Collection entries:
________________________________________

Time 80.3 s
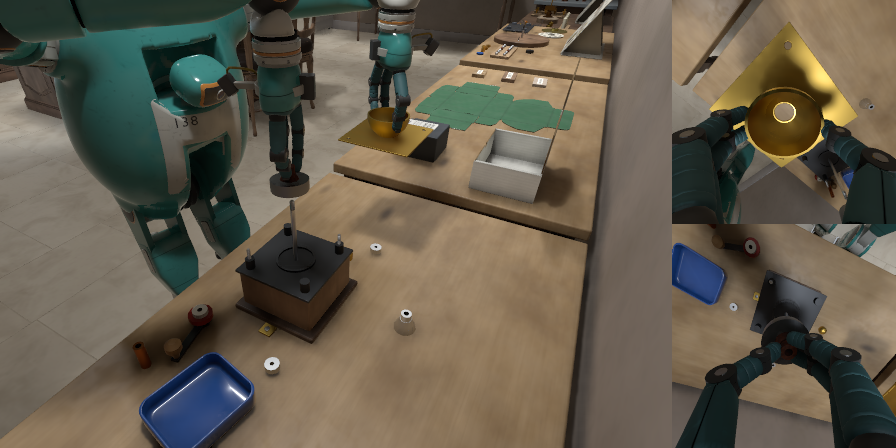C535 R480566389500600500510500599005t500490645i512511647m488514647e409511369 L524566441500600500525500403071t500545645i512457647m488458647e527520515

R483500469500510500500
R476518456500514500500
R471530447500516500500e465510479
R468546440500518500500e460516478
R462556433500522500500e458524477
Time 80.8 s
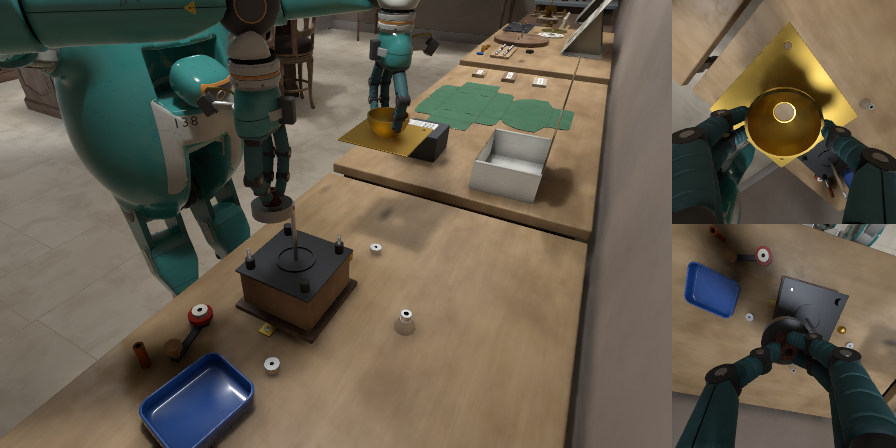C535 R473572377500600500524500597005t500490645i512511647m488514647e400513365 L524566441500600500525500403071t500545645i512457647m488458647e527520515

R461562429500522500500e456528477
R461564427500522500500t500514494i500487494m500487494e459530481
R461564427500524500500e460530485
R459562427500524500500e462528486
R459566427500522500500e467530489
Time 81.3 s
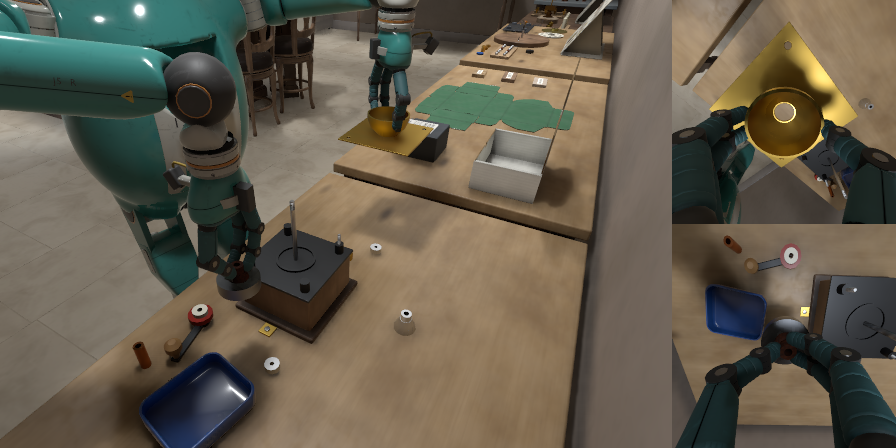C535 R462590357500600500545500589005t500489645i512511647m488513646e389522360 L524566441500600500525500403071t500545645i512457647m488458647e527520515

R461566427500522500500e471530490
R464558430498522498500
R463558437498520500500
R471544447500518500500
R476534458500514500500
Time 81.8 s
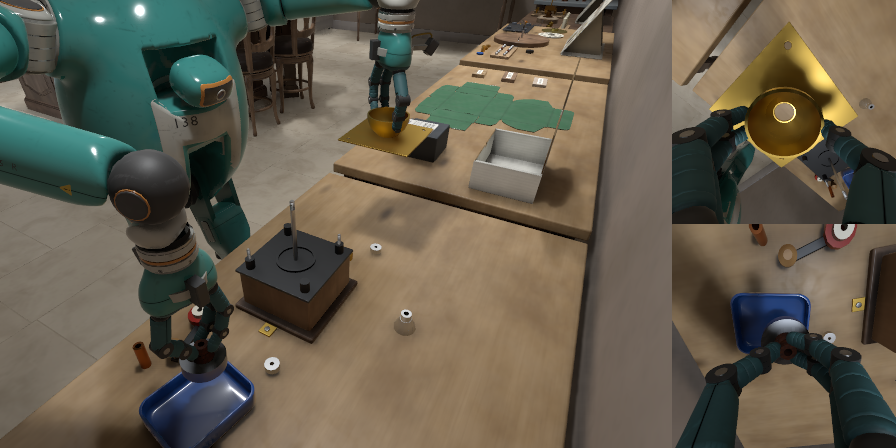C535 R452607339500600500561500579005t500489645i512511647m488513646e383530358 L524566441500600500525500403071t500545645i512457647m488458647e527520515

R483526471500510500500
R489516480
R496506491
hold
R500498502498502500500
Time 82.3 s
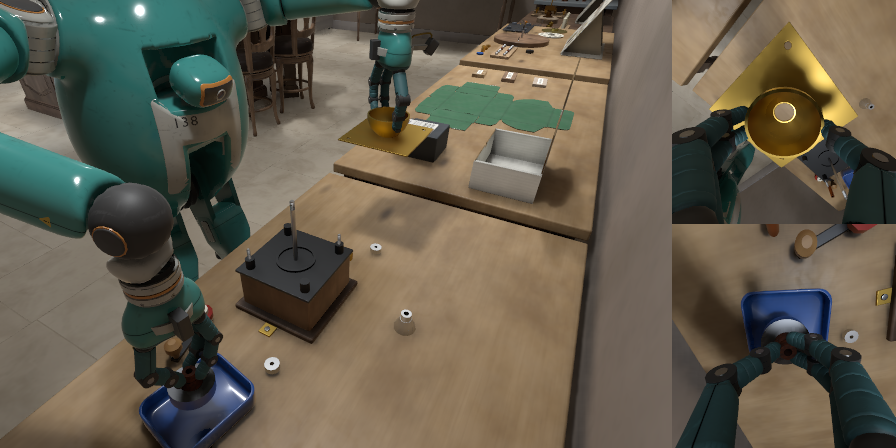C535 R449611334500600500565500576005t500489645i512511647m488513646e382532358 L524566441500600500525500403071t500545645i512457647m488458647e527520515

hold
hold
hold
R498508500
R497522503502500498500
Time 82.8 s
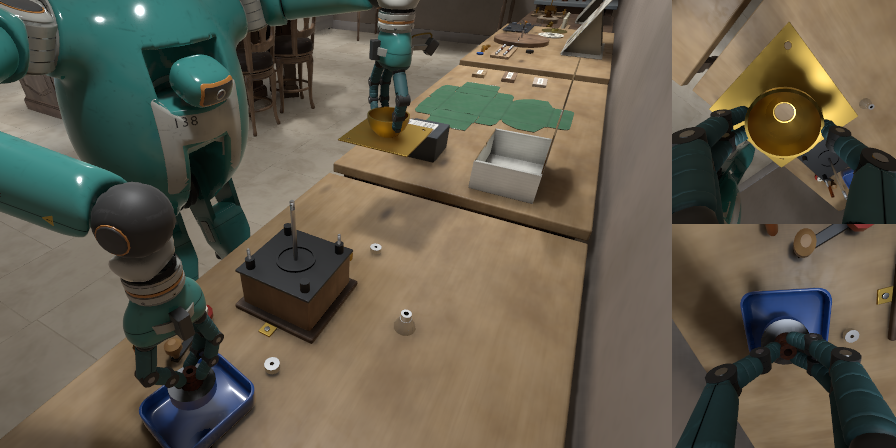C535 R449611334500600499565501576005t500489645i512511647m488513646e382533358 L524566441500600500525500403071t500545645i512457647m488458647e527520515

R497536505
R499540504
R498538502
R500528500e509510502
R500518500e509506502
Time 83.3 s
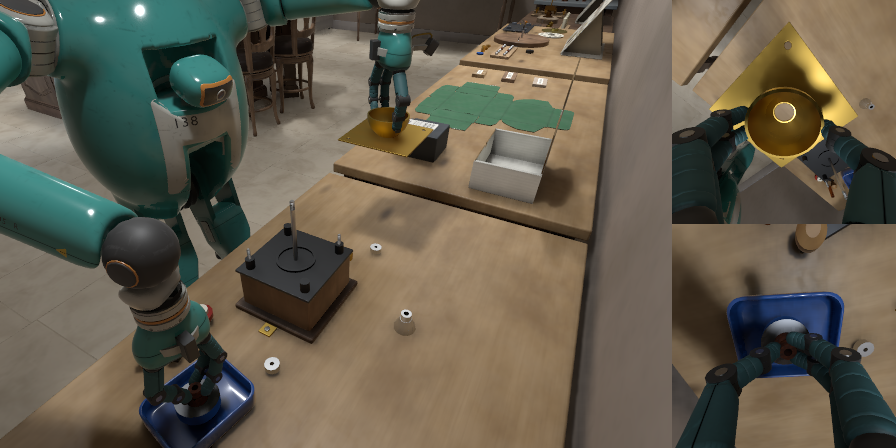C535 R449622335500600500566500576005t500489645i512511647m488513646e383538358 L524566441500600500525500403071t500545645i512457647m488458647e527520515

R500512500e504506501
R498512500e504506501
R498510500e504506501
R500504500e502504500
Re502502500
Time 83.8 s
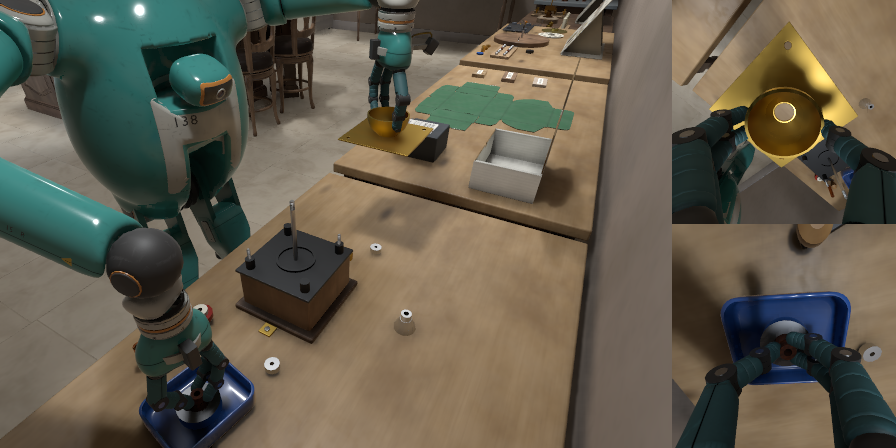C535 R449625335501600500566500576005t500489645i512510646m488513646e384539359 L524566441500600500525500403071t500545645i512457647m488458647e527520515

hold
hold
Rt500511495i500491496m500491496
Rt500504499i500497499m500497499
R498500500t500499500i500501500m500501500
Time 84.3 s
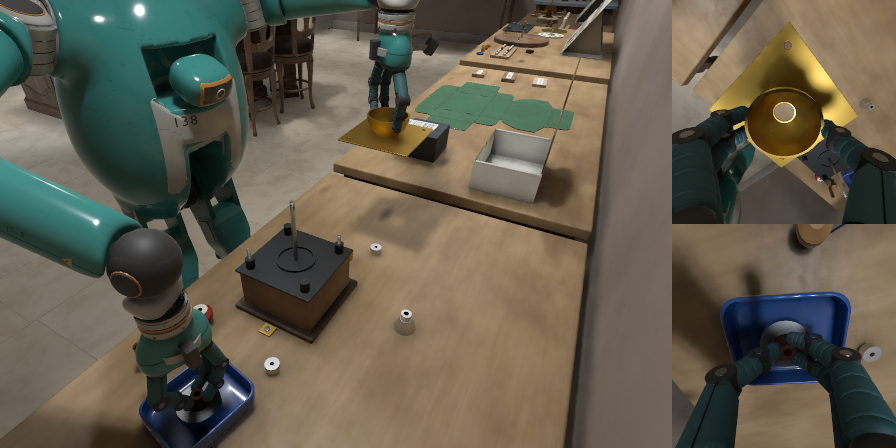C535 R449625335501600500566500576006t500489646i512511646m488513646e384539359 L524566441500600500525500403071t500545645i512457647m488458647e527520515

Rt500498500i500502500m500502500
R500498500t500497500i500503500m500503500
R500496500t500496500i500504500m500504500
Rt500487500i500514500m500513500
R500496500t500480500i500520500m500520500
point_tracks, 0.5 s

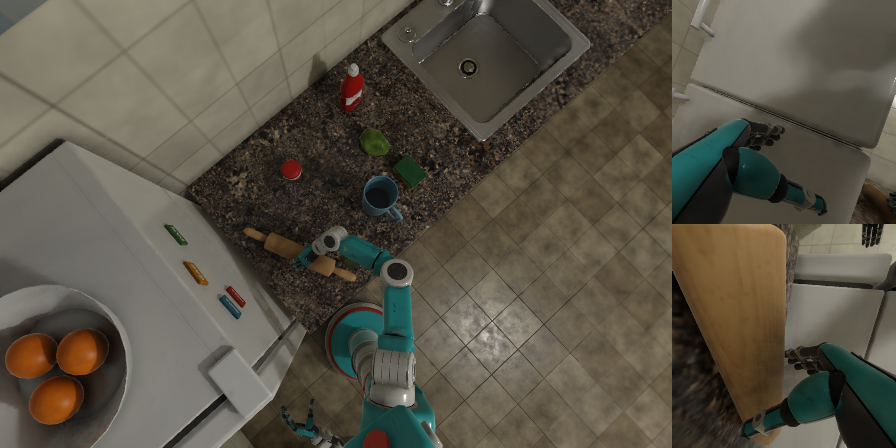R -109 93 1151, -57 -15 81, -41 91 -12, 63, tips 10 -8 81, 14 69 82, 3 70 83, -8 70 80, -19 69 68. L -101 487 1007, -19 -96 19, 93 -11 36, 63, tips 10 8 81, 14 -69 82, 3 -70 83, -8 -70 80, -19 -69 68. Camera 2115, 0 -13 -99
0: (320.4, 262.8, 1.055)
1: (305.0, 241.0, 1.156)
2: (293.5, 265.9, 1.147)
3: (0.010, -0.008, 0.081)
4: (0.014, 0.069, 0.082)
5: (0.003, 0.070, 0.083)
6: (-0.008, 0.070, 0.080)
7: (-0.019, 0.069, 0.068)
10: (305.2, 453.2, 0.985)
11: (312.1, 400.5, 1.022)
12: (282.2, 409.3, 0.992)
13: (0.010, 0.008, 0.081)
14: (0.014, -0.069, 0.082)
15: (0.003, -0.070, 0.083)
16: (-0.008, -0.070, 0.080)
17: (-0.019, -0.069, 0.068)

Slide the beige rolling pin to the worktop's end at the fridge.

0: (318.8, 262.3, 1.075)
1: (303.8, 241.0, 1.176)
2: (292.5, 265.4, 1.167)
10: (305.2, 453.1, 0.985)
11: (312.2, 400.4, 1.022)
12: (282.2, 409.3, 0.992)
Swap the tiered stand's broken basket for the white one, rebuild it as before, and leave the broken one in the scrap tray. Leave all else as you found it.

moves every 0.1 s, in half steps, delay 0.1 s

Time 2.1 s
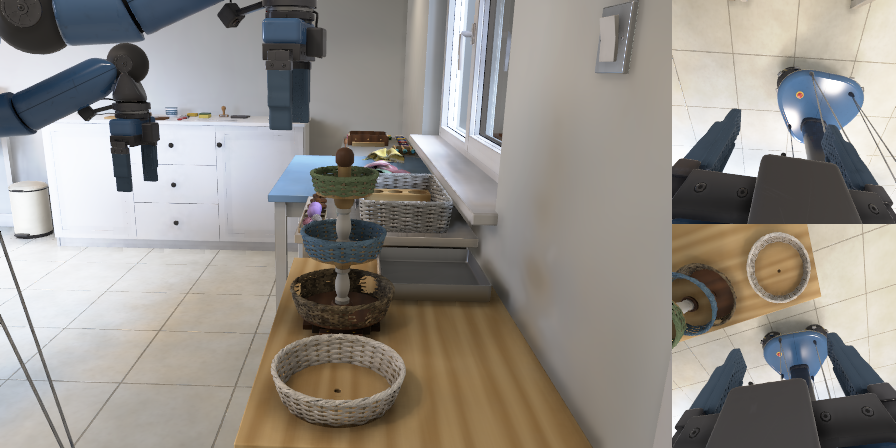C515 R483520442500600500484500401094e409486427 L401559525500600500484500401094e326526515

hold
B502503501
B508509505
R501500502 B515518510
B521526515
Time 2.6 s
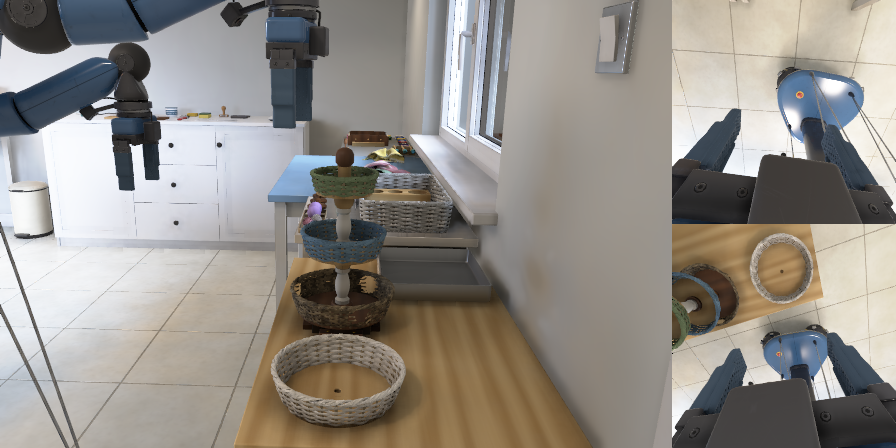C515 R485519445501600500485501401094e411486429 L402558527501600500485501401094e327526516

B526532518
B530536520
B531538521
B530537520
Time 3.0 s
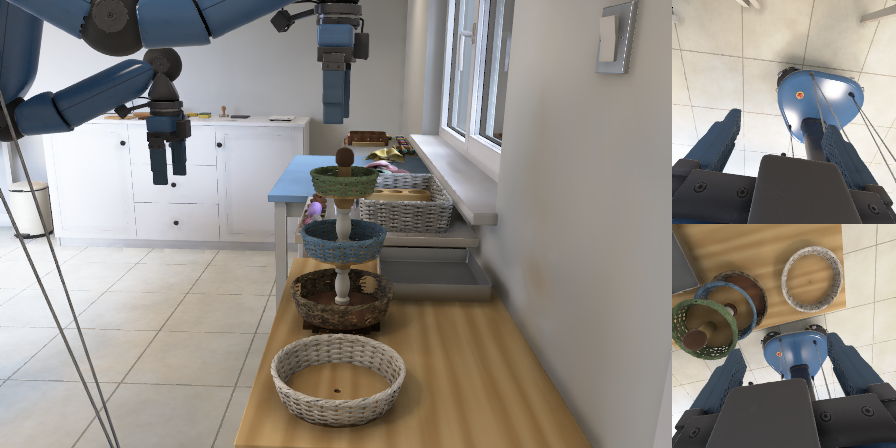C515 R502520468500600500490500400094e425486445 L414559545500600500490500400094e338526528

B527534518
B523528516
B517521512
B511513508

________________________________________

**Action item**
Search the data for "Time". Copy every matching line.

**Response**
Time 80.3 s
Time 80.8 s
Time 81.3 s
Time 81.8 s
Time 82.3 s
Time 82.8 s
Time 83.3 s
Time 83.8 s
Time 84.3 s
Time 2.1 s
Time 2.6 s
Time 3.0 s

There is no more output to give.